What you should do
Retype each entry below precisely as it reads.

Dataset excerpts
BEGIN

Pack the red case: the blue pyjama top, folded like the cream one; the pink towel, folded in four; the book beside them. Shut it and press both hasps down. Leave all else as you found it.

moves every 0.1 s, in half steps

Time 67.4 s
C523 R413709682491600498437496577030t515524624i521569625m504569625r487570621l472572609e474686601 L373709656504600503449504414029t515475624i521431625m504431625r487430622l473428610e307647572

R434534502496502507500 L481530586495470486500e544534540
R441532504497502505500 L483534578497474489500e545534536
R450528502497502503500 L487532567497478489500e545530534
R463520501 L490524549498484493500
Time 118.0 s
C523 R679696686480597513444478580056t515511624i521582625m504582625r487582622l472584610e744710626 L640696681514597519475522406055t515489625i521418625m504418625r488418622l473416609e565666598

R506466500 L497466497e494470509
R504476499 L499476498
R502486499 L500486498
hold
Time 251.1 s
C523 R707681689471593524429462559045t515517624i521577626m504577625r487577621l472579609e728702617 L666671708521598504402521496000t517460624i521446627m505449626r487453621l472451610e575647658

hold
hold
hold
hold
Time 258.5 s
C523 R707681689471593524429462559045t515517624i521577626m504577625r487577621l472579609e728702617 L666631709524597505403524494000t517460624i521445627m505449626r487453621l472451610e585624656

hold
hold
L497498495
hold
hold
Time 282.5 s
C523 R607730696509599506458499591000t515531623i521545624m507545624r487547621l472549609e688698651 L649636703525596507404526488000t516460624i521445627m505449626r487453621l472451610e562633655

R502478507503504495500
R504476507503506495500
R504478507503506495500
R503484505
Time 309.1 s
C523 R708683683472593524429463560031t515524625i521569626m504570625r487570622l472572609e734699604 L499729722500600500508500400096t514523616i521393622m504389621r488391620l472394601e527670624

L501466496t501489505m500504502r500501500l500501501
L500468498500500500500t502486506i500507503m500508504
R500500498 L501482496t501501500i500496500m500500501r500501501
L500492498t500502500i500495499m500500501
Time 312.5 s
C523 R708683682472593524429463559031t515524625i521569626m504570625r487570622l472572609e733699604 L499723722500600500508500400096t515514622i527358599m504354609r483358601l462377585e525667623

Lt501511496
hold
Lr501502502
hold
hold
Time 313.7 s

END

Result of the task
Pack the red case: the blue pyjama top, folded like the cream one; the pink towel, folded in four; the book beside them. Shut it and press both hasps down. Leave all else as you found it.

moves every 0.1 s, in half steps

Time 67.4 s
C523 R413709682491600498437496577030t515524624i521569625m504569625r487570621l472572609e474686601 L373709656504600503449504414029t515475624i521431625m504431625r487430622l473428610e307647572

R434534502496502507500 L481530586495470486500e544534540
R441532504497502505500 L483534578497474489500e545534536
R450528502497502503500 L487532567497478489500e545530534
R463520501 L490524549498484493500
Time 118.0 s
C523 R679696686480597513444478580056t515511624i521582625m504582625r487582622l472584610e744710626 L640696681514597519475522406055t515489625i521418625m504418625r488418622l473416609e565666598

R506466500 L497466497e494470509
R504476499 L499476498
R502486499 L500486498
hold
Time 251.1 s
C523 R707681689471593524429462559045t515517624i521577626m504577625r487577621l472579609e728702617 L666671708521598504402521496000t517460624i521446627m505449626r487453621l472451610e575647658

hold
hold
hold
hold
Time 258.5 s
C523 R707681689471593524429462559045t515517624i521577626m504577625r487577621l472579609e728702617 L666631709524597505403524494000t517460624i521445627m505449626r487453621l472451610e585624656

hold
hold
L497498495
hold
hold
Time 282.5 s
C523 R607730696509599506458499591000t515531623i521545624m507545624r487547621l472549609e688698651 L649636703525596507404526488000t516460624i521445627m505449626r487453621l472451610e562633655

R502478507503504495500
R504476507503506495500
R504478507503506495500
R503484505
Time 309.1 s
C523 R708683683472593524429463560031t515524625i521569626m504570625r487570622l472572609e734699604 L499729722500600500508500400096t514523616i521393622m504389621r488391620l472394601e527670624

L501466496t501489505m500504502r500501500l500501501
L500468498500500500500t502486506i500507503m500508504
R500500498 L501482496t501501500i500496500m500500501r500501501
L500492498t500502500i500495499m500500501
Time 312.5 s
C523 R708683682472593524429463559031t515524625i521569626m504570625r487570622l472572609e733699604 L499723722500600500508500400096t515514622i527358599m504354609r483358601l462377585e525667623

Lt501511496
hold
Lr501502502
hold
hold
Time 313.7 s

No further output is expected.